Son mari est aussi à son compte. Il est propriétaire d'une brasserie. Heureusement, le couple pourra compter sur le loyer d'un appartement acheté en région parisienne et le crédit de leur maison au Mans (Sarthe) sera entièrement remboursé quand ils arrêteront de travailler. Mais avant cela, il reste des inconnues : que vont faire leurs enfants de 11 et 14 ans ? Vont-ils faire de longues études ? Hélène commence à y réfléchir.

Elle envisage une reconversion, si elle ne parvient à se renouveler dans ce métier qu'elle aime. Mais "vers un projet qui nous convienne aussi". Elle se tournera peut-être vers l'enseignement. Elle veut prendre une décision avant de fêter ses 50 ans. "Je pense qu'après, ce sera plus difficile. Il faut de toute façon travailler sur l'intégration des seniors. Je pense que beaucoup sont prêts et ont l'énergie pour ça aussi donc il faut vraiment le faire avec les seniors", plaide-t-elle.

Le gouvernement prévoit justement d'insister sur l'emploi des seniors, estimant que c'est une condition essentielle à la réussite de la réforme des retraites. L'exécutif veut obliger les entreprises à publier un index de leurs salariés âgés, avec une pénalité pour celles qui refuseront de jouer le jeu. 

Benjamin veut profiter "d'une retraite digne et sur une durée acceptable"

Le père de Benjamin Marol était enseignant également. Il est décédé quatre ans après avoir pris sa retraite, à l'âge de 66 ans, sans avoir eu le temps de couler des jours heureux en dehors d'une salle de classe. Cette histoire, le quadragénaire la raconte le cœur serré et avec une pointe de colère depuis qu'il sait qu'il devra travailler plus longtemps, si la réforme des retraites, telle qu'annoncée, est adoptée. "Normalement, je dois partir à 67 ans, mais peut-être beaucoup plus si la durée de cotisation est rallongée, si les conditions pour obtenir une retraite à taux plein changent".

Benjamin Marol, professeur d'histoire-géographie à Montreuil (Seine-Saint-Denis); (LOUIS BUYENS / FRANCEINFO / RADIO FRANCE)

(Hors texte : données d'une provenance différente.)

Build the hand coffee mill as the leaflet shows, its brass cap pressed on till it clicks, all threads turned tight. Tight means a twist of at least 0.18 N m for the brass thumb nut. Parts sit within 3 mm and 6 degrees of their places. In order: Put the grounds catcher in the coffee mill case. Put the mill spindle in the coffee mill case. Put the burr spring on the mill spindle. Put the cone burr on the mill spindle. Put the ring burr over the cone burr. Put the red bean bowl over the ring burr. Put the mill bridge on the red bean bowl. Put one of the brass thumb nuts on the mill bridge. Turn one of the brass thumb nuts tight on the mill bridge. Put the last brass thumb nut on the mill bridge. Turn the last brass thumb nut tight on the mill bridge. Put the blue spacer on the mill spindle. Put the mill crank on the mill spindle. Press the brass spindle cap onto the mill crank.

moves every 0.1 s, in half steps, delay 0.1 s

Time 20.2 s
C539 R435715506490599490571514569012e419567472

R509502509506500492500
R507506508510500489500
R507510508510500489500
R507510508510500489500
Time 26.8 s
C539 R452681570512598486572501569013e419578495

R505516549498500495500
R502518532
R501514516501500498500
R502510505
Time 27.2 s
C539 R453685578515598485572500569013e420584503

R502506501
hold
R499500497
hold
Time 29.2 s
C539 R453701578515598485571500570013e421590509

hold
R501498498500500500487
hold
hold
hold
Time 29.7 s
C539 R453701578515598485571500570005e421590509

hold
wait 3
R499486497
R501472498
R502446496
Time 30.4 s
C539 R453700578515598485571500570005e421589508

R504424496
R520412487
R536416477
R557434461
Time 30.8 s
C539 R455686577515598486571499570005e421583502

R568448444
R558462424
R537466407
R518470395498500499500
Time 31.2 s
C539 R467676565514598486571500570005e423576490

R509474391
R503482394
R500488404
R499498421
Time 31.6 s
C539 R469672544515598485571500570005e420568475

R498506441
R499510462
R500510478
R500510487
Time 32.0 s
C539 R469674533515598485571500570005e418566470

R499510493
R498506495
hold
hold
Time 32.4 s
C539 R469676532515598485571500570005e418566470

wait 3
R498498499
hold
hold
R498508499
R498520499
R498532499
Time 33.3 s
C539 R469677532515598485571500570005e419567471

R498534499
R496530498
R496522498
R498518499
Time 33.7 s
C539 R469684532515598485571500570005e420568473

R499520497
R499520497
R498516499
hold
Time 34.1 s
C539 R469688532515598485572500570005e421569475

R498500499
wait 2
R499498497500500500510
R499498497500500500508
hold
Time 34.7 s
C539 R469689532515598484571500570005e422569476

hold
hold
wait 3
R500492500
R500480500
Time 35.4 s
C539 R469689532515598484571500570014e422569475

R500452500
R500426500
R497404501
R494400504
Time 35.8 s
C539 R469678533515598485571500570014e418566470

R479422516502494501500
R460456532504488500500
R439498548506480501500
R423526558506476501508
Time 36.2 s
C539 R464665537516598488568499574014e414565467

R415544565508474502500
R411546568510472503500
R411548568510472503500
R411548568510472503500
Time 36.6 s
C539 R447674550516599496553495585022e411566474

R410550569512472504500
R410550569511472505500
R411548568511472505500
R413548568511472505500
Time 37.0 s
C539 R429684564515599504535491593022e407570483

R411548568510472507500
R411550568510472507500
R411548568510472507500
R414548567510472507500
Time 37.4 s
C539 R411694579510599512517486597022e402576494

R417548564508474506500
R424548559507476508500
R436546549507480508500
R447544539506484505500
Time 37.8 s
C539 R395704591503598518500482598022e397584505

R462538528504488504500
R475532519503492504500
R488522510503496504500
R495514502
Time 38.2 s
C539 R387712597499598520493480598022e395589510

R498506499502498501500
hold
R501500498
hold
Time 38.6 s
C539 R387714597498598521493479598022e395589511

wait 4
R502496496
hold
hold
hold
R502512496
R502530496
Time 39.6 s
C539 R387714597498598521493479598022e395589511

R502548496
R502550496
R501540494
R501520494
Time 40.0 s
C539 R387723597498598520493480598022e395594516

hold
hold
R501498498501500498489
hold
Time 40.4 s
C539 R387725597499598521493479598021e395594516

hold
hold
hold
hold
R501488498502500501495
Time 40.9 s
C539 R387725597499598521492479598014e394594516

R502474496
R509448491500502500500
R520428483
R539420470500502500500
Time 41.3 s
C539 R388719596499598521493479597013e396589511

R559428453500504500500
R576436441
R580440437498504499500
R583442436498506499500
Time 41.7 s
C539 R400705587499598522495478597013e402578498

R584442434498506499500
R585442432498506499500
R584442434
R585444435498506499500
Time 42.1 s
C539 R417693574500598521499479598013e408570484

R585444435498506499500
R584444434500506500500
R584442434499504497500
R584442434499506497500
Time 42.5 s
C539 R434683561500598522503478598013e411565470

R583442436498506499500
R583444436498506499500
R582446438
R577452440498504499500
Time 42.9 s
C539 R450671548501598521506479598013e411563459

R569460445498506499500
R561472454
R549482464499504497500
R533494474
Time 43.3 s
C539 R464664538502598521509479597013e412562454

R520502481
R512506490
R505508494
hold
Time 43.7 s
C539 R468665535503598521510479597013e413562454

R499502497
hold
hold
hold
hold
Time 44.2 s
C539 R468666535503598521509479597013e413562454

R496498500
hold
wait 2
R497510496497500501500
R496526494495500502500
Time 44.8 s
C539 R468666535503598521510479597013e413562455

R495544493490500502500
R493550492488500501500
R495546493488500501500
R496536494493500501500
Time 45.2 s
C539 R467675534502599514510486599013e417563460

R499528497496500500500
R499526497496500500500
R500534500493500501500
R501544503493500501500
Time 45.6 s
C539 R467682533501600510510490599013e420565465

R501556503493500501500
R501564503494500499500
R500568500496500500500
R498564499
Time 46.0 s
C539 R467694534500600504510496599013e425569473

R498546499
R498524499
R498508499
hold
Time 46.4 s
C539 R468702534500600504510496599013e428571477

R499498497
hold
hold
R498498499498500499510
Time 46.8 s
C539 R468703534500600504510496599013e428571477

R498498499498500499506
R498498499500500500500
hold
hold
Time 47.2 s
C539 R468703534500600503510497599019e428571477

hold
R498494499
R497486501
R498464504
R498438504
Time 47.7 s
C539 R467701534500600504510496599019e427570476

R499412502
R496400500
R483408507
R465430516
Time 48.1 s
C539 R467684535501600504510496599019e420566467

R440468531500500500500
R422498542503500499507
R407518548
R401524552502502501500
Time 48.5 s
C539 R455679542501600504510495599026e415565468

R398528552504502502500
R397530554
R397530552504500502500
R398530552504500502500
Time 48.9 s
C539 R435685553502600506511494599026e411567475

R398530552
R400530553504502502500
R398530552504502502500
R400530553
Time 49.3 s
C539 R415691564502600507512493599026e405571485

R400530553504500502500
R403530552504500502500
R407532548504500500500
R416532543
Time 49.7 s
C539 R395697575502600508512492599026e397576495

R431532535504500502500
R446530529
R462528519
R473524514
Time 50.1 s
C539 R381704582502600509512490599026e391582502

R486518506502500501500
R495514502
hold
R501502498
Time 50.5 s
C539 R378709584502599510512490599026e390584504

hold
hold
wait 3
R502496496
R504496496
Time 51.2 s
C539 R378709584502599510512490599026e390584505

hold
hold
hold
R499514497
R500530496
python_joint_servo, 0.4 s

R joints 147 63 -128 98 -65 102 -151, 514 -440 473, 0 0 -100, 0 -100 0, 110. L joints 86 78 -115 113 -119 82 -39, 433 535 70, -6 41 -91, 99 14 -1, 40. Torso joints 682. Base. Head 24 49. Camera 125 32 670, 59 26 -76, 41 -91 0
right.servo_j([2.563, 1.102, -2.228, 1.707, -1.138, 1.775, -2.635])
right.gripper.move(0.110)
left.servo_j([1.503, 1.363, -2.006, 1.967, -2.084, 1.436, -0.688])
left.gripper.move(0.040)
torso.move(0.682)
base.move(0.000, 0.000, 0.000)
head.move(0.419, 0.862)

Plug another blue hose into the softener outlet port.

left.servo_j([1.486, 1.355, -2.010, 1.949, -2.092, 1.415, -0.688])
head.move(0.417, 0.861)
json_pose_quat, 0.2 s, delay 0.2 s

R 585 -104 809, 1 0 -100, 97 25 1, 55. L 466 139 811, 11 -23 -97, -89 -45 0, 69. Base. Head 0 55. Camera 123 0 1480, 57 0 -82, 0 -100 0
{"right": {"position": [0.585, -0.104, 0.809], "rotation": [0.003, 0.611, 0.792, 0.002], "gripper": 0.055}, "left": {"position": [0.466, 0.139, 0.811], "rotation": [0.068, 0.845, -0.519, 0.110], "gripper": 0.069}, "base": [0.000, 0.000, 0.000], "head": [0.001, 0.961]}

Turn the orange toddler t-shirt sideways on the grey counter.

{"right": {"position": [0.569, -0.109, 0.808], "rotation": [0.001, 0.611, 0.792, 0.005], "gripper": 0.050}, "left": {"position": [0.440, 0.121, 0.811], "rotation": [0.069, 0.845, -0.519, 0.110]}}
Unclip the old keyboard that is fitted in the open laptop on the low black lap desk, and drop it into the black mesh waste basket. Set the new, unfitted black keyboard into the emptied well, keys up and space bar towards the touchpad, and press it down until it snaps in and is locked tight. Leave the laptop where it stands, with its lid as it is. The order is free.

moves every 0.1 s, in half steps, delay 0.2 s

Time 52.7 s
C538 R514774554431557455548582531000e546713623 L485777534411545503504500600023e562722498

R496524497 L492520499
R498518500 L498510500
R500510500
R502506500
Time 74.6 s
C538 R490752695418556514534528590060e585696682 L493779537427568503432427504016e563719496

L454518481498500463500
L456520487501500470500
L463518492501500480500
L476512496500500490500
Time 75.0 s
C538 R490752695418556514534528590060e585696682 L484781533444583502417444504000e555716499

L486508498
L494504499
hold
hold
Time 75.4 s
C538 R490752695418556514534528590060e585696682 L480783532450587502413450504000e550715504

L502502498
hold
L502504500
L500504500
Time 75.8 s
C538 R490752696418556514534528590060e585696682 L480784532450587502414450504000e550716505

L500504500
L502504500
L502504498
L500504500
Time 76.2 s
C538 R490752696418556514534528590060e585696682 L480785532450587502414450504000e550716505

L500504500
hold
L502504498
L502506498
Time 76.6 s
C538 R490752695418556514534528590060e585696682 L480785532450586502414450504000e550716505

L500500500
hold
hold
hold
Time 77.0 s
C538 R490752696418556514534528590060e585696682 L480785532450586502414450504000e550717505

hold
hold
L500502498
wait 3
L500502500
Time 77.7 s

"Ce qui m'embête le plus, c'est d'avoir travaillé toute sa vie et qu'on ne puisse pas profiter d'une retraite digne et sur une durée acceptable", ajoute le professeur d'histoire-géographie. À 45 ans, il sent déjà la fatigue après vingt années passées devant des élèves pas toujours faciles. Il enseigne depuis quinze ans dans un collège de Montreuil (Seine-Saint-Denis).

L'établissement est en zone d'éducation prioritaire renforcée, ce qui "exige un niveau d'implication très élevé. Puis, il y a le niveau sonore, le niveau de violence des échanges entre les élèves, la tension en classe. Quand on finit une semaine de cours, on est vraiment excessivement fatigué. Quand on est en vacances, on commence par dormir trois jours", raconte-t-il. Mais les jours suivants, impossible d'appuyer sur pause. "En vacances, on travaille quelques jours, forcément". Il peut prendre par exemple, trois ou quatre jours pour corriger les copies.

Il ne voit pas comment il trouvera cette énergie jusqu'à la retraite, d'autant plus qu'il estime que la réforme est totalement injuste. "Elle n'est pas faite pour assurer la viabilité du système. Elle est faite pour dégager des sommes d'argent qui vont être réutilisées pour financer d'autres mesures qui n'ont rien à voir avec le bien-être des concitoyens." Benjamin a bien l'intention de descendre dans la rue pour dire sa colère et défendre un modèle de retraite solidaire. Un modèle dont il aimerait que ses trois enfants puissent profiter un jour.